L’autre a résonné dans ma tête pendant plus de dix ans ! Évidemment qu’il ne va pas partir tout seul, juste parce que j’ai trouvé LA bonne idée, celle qui me convient.

Je n’attends plus.

Je ne suis plus une demoiselle en détresse qui attend d’être sauvée, parce qu’avec cette méthode je n’ai aucune garantie de l’être. La vie, dans l’absolu, ne me doit rien.

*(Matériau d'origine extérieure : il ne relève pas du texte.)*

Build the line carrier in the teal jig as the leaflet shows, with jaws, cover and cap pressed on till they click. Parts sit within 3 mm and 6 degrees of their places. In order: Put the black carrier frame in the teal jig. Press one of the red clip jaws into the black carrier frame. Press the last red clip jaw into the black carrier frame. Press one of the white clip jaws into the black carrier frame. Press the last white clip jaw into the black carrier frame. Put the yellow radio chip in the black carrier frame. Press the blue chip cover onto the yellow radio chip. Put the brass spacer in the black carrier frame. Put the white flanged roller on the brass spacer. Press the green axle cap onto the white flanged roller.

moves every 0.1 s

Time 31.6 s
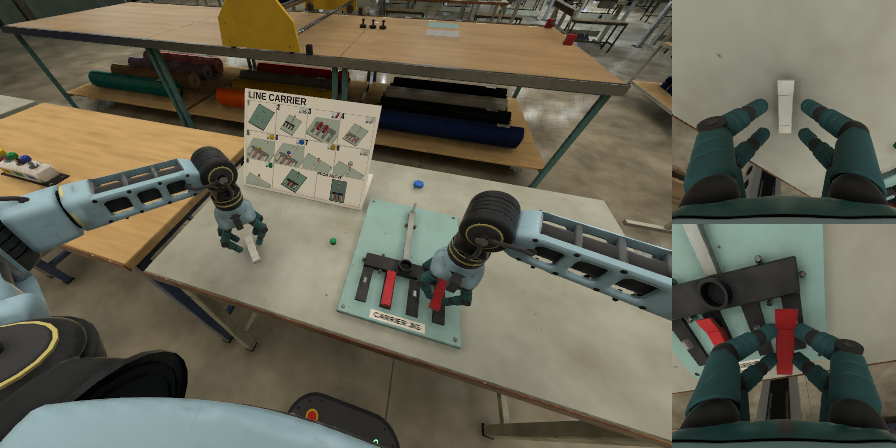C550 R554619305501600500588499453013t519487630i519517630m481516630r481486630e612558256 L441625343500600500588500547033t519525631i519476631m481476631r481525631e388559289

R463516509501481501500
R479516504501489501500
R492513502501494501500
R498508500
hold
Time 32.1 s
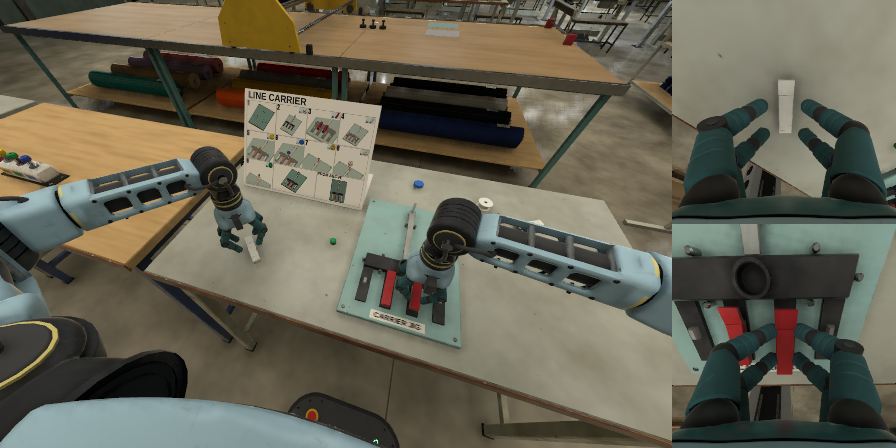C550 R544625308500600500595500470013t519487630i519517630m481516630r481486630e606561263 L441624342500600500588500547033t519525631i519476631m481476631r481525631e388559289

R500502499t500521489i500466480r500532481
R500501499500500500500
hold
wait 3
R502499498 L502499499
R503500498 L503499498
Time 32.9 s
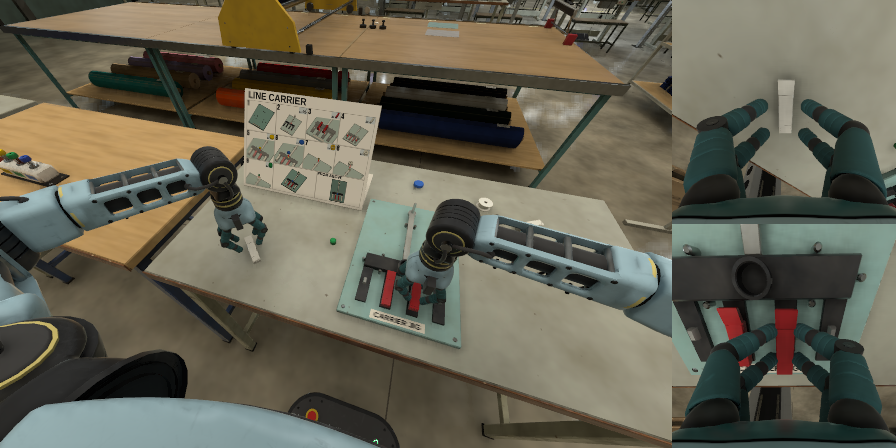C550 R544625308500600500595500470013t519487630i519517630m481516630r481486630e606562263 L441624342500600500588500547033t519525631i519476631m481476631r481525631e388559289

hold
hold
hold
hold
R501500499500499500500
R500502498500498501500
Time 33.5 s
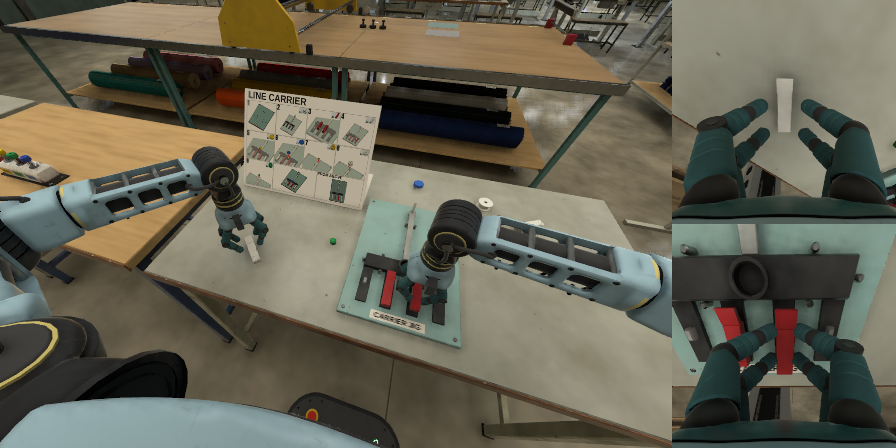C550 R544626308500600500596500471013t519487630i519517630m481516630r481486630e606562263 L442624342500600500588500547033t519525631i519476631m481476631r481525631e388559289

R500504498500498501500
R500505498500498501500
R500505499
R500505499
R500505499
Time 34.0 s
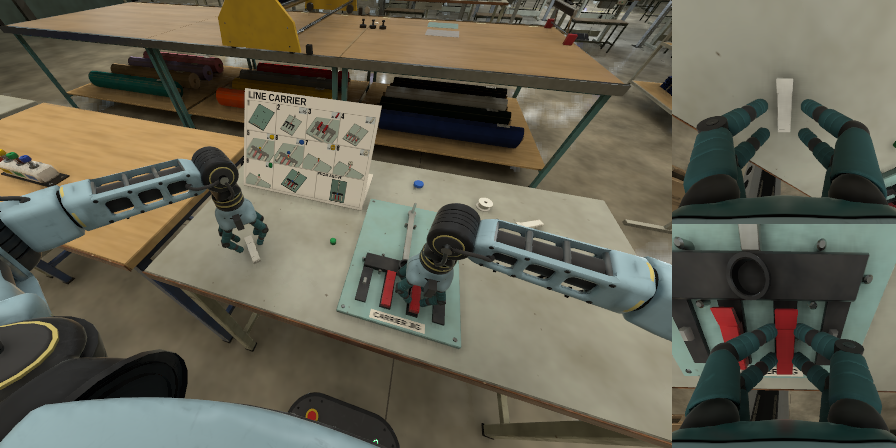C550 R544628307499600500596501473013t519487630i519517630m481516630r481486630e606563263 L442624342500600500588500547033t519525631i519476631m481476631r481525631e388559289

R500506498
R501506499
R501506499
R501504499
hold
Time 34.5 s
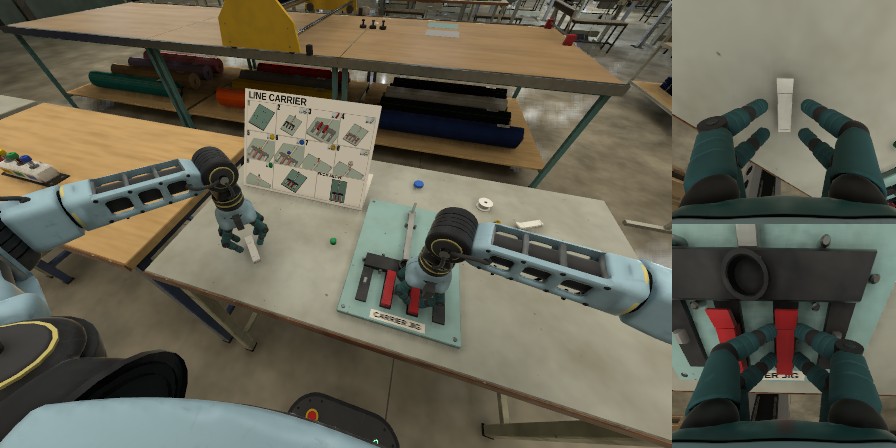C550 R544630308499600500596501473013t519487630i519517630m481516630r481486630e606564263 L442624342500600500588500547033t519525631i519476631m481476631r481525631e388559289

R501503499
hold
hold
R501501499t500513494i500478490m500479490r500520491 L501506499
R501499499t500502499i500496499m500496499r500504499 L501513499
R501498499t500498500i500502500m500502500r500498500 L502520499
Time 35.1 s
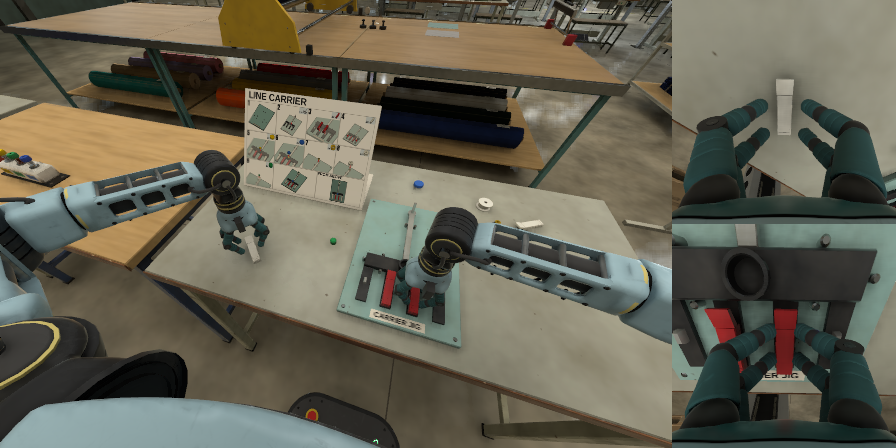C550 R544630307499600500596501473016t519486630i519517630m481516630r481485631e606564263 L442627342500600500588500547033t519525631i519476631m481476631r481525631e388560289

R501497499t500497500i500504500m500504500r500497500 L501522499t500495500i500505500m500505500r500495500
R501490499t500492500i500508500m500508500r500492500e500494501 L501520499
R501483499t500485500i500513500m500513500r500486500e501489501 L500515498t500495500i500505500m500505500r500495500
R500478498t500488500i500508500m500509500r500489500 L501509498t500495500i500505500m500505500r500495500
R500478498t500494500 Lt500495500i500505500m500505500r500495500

Alors je prends mon destin en main. Il ne sera pas parfait, mais je fais ce que je peux. Le prince me rejoint sur la route ? Parfait ! Je lui ai préparé une place (et pas toute la place). Il ne vient pas ? Je ne vais pas me lamenter. C’est ainsi que ça doit se passer. J’ai eu beau chouiner pendant des années avec une intensité impressionnante que je ne le supporterais pas, avec théâtralité et tout le reste, la vie - contrairement à ce que j’ai longtemps cru - ne va pas se dire : "Ah oui, tiens, elle a p’tètre raison. Oh là là, j’ai pas bien fait mon boulot. Elle chouine depuis si longtemps que c’est qu’elle doit vraiment vouloir ce qu’elle veut, hein, je suis qui moi pour décider le contraire ? Boh juste la vie, l’univers et tout le reste. Alors bon, je vais faire comme elle dit et le lui donner, hein".

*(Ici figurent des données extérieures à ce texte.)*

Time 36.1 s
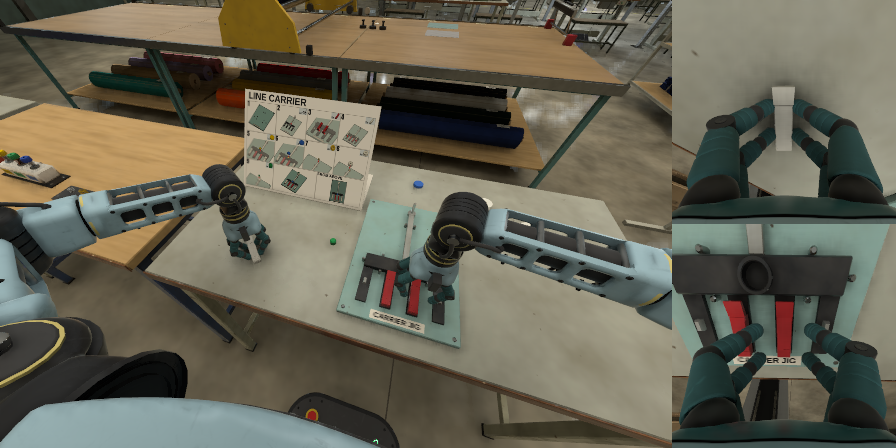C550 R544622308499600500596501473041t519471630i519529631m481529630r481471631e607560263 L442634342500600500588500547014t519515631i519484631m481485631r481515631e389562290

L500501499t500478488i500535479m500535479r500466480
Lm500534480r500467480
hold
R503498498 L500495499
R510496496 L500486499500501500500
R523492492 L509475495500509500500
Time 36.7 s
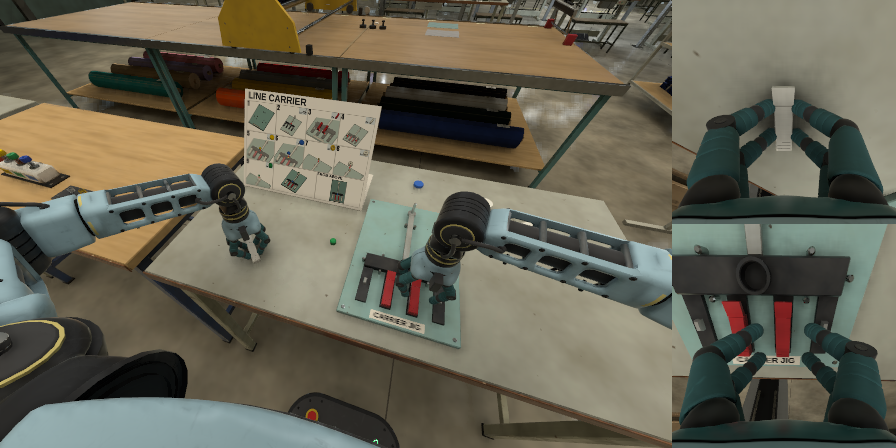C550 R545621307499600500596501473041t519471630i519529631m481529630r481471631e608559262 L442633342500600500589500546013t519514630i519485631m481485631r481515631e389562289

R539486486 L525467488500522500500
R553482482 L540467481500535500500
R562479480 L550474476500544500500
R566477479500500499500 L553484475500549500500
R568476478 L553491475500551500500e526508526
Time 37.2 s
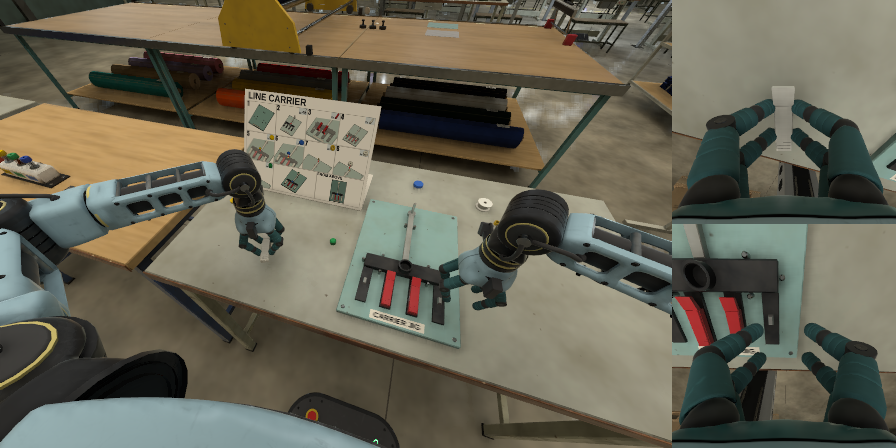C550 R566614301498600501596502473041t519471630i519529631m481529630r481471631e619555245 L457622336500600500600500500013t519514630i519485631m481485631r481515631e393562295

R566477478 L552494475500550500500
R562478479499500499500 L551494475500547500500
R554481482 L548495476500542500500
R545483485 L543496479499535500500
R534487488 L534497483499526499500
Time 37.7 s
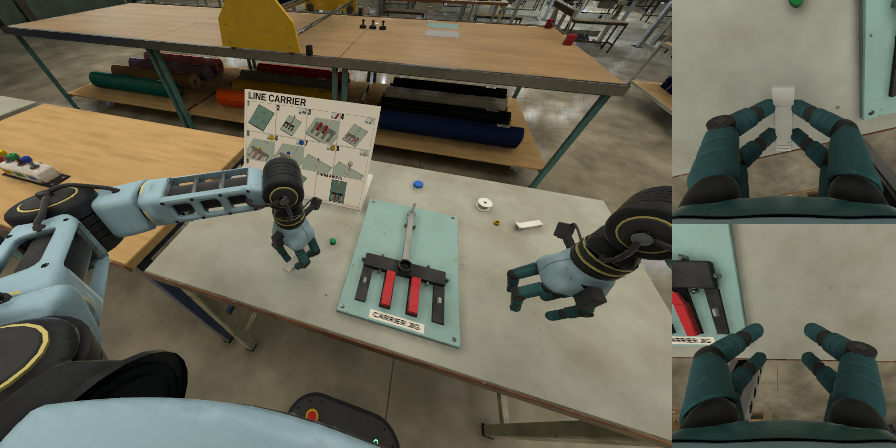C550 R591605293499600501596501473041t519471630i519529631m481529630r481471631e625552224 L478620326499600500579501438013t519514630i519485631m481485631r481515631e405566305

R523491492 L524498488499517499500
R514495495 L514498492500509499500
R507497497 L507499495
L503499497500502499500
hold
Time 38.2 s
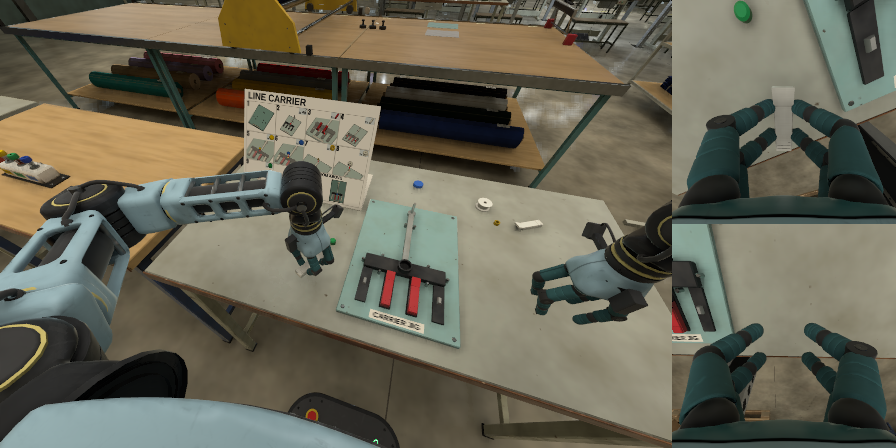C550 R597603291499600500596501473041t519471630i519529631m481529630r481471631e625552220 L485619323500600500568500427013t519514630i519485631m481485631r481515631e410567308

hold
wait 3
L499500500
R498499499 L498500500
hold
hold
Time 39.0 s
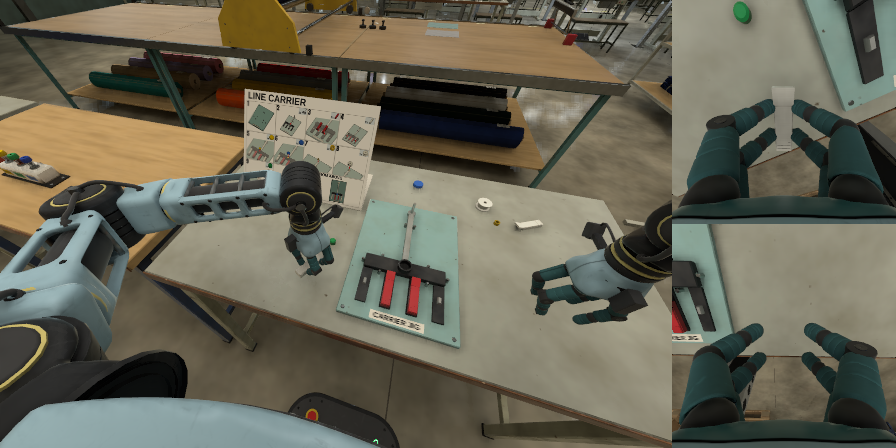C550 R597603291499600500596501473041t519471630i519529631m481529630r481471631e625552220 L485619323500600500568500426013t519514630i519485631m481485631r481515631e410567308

La vie, c’est de l’amour, oui, mais ce n’est pas attendre cet amour passivement.
Il y a l’amour de soi qui est aussi important que tout le reste. Plus important dans le sens où c’est le premier qu’on doit acquérir. Et que la culpabilité en ce sens est très forte. On doit avoir d’autres ambitions que le grand amour ! Sinon, on ne vit pas. On dépend d’un autre. Voire d’une simple et vaporeuse idée, si les conjonctions de notre quotidien ne sont pas favorables à supporter notre rêve édulcoré.

C’est ce qui me manquait.

Tu parles d’un changement pour le coup ! Si je dois rester seule, ça ne sera pas un problème. J’ai fait de la part de moi-même que j’ai négligé jusqu’à présent ma meilleure amie.
Évidemment que je soupire intérieurement quand je vois tous ces couples qui semblent se former comme par magie, sans effort, et dans un bonheur évident très très beau et sincère. Mais je me ressaisis. Reste concrète. Tu ne connais pas l’avenir. Tu ne peux pas le connaître, même après vingt ans de tarot.

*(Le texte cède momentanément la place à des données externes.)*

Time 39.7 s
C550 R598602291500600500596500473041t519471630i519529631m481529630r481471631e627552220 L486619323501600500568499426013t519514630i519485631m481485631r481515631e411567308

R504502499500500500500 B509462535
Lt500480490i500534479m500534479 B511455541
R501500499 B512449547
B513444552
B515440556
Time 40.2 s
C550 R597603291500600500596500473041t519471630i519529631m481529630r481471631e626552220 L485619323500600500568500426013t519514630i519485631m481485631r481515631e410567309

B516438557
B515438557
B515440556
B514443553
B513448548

Alors savoure ton présent. Aime la solitude pendant que c’est vraiment le cas. Si ça se trouve, un jour, tu y seras allergique. Bon, je ne pense pas. Mais c’est dans l’idée.

Tu vas bouger tes fesses, ma fille, et assumer ce dont tu as envie. Regarder un film ? T’sais quoi : vas-y ! Tu ne dois une existence glamour à faire rêver à personne. Par contre, tu te dois ton bonheur.